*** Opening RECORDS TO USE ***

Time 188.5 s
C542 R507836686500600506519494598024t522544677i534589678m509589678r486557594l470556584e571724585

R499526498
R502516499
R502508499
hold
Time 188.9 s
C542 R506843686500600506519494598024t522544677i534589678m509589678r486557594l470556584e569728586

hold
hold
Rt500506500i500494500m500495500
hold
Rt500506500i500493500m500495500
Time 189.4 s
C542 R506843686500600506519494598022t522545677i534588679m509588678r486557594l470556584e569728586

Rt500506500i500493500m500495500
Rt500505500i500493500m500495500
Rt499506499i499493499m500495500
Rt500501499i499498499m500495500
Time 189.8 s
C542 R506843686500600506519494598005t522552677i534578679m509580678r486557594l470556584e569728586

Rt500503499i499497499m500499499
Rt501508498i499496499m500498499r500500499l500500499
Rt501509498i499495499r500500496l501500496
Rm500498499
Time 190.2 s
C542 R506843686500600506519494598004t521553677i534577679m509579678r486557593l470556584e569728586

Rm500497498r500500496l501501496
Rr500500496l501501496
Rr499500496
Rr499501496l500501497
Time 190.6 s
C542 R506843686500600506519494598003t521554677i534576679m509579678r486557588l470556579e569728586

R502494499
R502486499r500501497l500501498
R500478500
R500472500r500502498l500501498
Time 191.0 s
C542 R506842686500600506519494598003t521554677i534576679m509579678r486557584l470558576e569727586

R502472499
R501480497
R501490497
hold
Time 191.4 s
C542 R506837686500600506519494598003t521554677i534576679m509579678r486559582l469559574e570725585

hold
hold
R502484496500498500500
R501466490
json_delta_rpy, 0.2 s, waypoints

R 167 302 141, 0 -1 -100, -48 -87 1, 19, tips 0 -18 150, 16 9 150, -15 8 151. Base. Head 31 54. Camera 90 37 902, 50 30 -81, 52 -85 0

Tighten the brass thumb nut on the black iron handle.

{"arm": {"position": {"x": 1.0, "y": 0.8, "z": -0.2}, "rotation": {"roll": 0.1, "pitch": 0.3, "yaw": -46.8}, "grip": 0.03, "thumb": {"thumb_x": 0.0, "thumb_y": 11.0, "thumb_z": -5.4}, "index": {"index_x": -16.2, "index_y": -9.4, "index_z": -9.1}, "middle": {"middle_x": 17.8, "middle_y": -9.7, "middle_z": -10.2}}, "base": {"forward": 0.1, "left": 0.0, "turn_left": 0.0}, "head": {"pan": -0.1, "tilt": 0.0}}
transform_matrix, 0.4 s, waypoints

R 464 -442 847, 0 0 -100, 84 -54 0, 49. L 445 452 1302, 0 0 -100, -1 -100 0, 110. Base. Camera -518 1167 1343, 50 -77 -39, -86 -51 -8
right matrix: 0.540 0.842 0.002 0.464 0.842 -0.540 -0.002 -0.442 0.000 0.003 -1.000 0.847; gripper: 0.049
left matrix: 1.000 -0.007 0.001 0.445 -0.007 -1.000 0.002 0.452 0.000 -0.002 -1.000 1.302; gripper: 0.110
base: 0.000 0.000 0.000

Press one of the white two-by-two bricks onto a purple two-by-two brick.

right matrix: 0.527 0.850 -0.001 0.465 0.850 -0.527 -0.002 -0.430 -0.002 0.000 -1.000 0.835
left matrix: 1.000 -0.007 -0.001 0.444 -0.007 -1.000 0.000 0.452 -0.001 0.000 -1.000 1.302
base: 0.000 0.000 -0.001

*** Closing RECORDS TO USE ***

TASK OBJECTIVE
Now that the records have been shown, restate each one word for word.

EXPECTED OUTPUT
Time 188.5 s
C542 R507836686500600506519494598024t522544677i534589678m509589678r486557594l470556584e571724585

R499526498
R502516499
R502508499
hold
Time 188.9 s
C542 R506843686500600506519494598024t522544677i534589678m509589678r486557594l470556584e569728586

hold
hold
Rt500506500i500494500m500495500
hold
Rt500506500i500493500m500495500
Time 189.4 s
C542 R506843686500600506519494598022t522545677i534588679m509588678r486557594l470556584e569728586

Rt500506500i500493500m500495500
Rt500505500i500493500m500495500
Rt499506499i499493499m500495500
Rt500501499i499498499m500495500
Time 189.8 s
C542 R506843686500600506519494598005t522552677i534578679m509580678r486557594l470556584e569728586

Rt500503499i499497499m500499499
Rt501508498i499496499m500498499r500500499l500500499
Rt501509498i499495499r500500496l501500496
Rm500498499
Time 190.2 s
C542 R506843686500600506519494598004t521553677i534577679m509579678r486557593l470556584e569728586

Rm500497498r500500496l501501496
Rr500500496l501501496
Rr499500496
Rr499501496l500501497
Time 190.6 s
C542 R506843686500600506519494598003t521554677i534576679m509579678r486557588l470556579e569728586

R502494499
R502486499r500501497l500501498
R500478500
R500472500r500502498l500501498
Time 191.0 s
C542 R506842686500600506519494598003t521554677i534576679m509579678r486557584l470558576e569727586

R502472499
R501480497
R501490497
hold
Time 191.4 s
C542 R506837686500600506519494598003t521554677i534576679m509579678r486559582l469559574e570725585

hold
hold
R502484496500498500500
R501466490
json_delta_rpy, 0.2 s, waypoints

R 167 302 141, 0 -1 -100, -48 -87 1, 19, tips 0 -18 150, 16 9 150, -15 8 151. Base. Head 31 54. Camera 90 37 902, 50 30 -81, 52 -85 0

Tighten the brass thumb nut on the black iron handle.

{"arm": {"position": {"x": 1.0, "y": 0.8, "z": -0.2}, "rotation": {"roll": 0.1, "pitch": 0.3, "yaw": -46.8}, "grip": 0.03, "thumb": {"thumb_x": 0.0, "thumb_y": 11.0, "thumb_z": -5.4}, "index": {"index_x": -16.2, "index_y": -9.4, "index_z": -9.1}, "middle": {"middle_x": 17.8, "middle_y": -9.7, "middle_z": -10.2}}, "base": {"forward": 0.1, "left": 0.0, "turn_left": 0.0}, "head": {"pan": -0.1, "tilt": 0.0}}
transform_matrix, 0.4 s, waypoints

R 464 -442 847, 0 0 -100, 84 -54 0, 49. L 445 452 1302, 0 0 -100, -1 -100 0, 110. Base. Camera -518 1167 1343, 50 -77 -39, -86 -51 -8
right matrix: 0.540 0.842 0.002 0.464 0.842 -0.540 -0.002 -0.442 0.000 0.003 -1.000 0.847; gripper: 0.049
left matrix: 1.000 -0.007 0.001 0.445 -0.007 -1.000 0.002 0.452 0.000 -0.002 -1.000 1.302; gripper: 0.110
base: 0.000 0.000 0.000

Press one of the white two-by-two bricks onto a purple two-by-two brick.

right matrix: 0.527 0.850 -0.001 0.465 0.850 -0.527 -0.002 -0.430 -0.002 0.000 -1.000 0.835
left matrix: 1.000 -0.007 -0.001 0.444 -0.007 -1.000 0.000 0.452 -0.001 0.000 -1.000 1.302
base: 0.000 0.000 -0.001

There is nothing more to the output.